第17章

    花雨cb的某一包间里迷漫着淫糜的气息和穈乱的声响──赤裸的包小月180度张开的双腿不停荡漾,人高马大的包大龙抱着她雪白的小屁股不断衝刺,高照长腿分开,几乎整个人都坐在了包小月的头上,他硕长的阳具插在她的口腔里,来回抽动。

    十五岁的少女的身体柔韧如蛇,喉咙里发出娇软的呻吟,嘴唇吞吐间发出「剥剥」的声音。包大龙在几十个快速衝刺后达到高潮,旺盛的精液喷洒在少女湿润的花壶里。

    高照走过去:「叫你禽兽也不为过吧,自己的妹妹干就干了,还射在里面,小心包小阳给你生个禽兽不如的东西出来。」,一边说一边翻过少女的身体,让她狗一样跪伏在地上,他抓着饱胀的男根毫不怜惜地插了进去。

    高大龙看着自己的妹妹被男人操的趴伏在地上,伸手捏住少女的奶子玩弄着:「靠,我是禽兽,你就是禽兽不如,肥水不流外人田,我操我妹天经地仪呀,你管个球,再说了这就是个小妖精,她十三岁就知道避孕药是什么玩意了。」

    包间另一边,南宫祭和江雕开一边喝茶一边有一搭无一搭的聊着天,室内淫糜的声音和景象他们仿佛充耳未闻,再或者已经习以为常。

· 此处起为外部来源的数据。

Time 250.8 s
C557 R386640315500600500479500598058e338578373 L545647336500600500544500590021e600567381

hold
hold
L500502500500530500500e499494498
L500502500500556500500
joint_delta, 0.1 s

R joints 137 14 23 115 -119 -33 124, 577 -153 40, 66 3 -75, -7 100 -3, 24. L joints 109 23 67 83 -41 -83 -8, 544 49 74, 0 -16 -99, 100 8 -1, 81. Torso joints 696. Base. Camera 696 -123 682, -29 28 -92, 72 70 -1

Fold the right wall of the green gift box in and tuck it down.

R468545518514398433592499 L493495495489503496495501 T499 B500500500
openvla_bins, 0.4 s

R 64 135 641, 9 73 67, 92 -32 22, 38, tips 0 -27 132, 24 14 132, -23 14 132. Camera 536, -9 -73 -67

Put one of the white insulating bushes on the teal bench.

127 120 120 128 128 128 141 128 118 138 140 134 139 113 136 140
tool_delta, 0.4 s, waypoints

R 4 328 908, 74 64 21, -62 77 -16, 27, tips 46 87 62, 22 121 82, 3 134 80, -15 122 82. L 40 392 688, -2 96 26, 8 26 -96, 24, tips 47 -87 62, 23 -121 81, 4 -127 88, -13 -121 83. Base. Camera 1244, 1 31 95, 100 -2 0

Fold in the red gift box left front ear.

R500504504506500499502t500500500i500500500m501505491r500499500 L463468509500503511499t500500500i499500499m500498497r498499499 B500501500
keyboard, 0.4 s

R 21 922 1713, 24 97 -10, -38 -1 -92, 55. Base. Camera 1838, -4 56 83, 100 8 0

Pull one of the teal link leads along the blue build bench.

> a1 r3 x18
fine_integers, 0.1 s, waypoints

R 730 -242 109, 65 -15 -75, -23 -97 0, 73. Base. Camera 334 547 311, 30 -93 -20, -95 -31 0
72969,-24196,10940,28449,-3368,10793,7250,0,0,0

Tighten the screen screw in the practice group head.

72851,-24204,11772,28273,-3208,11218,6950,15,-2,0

    「过些天是你生日了吧,准备怎么过?」南宫祭问。

    「无所谓了,我不太在意这个,不过以前不管在不在家,爸妈都会在家里帮我庆生,倒是我很少和他们一起过。」江雕开和南宫祭的声音形成鲜明对比,一温一冷。

    「那怎么行。」南宫祭不太赞同江雕开的态度,「生日是母亲的受难日嘛,应该重视才对。」

    江雕开没有接话,只是眼眸里滑过一丝怪异的神色,此时他脑海里突然闪过一个人的脸庞,脸色也变得有点难看。南宫祭没注意到他神色的变化,继续说:「这次在你家过怎么样?」

    江雕开挑眉看向南宫祭,眉宇间带着些诧异。南宫祭一笑:「怎么,不方便吗,是不是金屋藏娇了?」

    江雕开撇开头,一副懒得理他的样子。南宫祭轻笑出声:「你不会说什么金屋藏娇,只有又老又丑的姐姐罢了吧?」

    江雕开扬了扬眉,状似赞同。南宫祭说:「你姐姐这么拿不出手吗?总感觉像是藏着掖着不让人见似的。不过我可听包大龙说了,你姐姐是标准的窈窕淑女啊。」

    「包大龙」江雕开叫那边忙活的包大龙。别看包大龙外表粗鲁实则外粗内细,他冤冤地说:「哥,我可没说什么,姐姐本来就很漂亮啊。」

    「看吧。」南宫祭说,「我和你姐很没缘分啊,去过你家几次都没碰到她人,倒是包大龙,一次就撞个正着。你生日不在家过也没什么,改天我一定登门拜访一下,你姐不就是我姐吗,我从小也是独生子,挺羡慕你有个姐姐的。」

    「哪里漂亮了,她就是普通人而已。」江雕开低头,浓密的睫毛盖住他的眼睛,他似乎在专注地盯着一个地方看。脑海中再次浮现出江新月的样子,公车上她撞在他的胸口,头髮变得乱糟糟犹自不知,她的嘴唇隔着一层面料印在他的心臟处,他心头一热,血似乎逆流……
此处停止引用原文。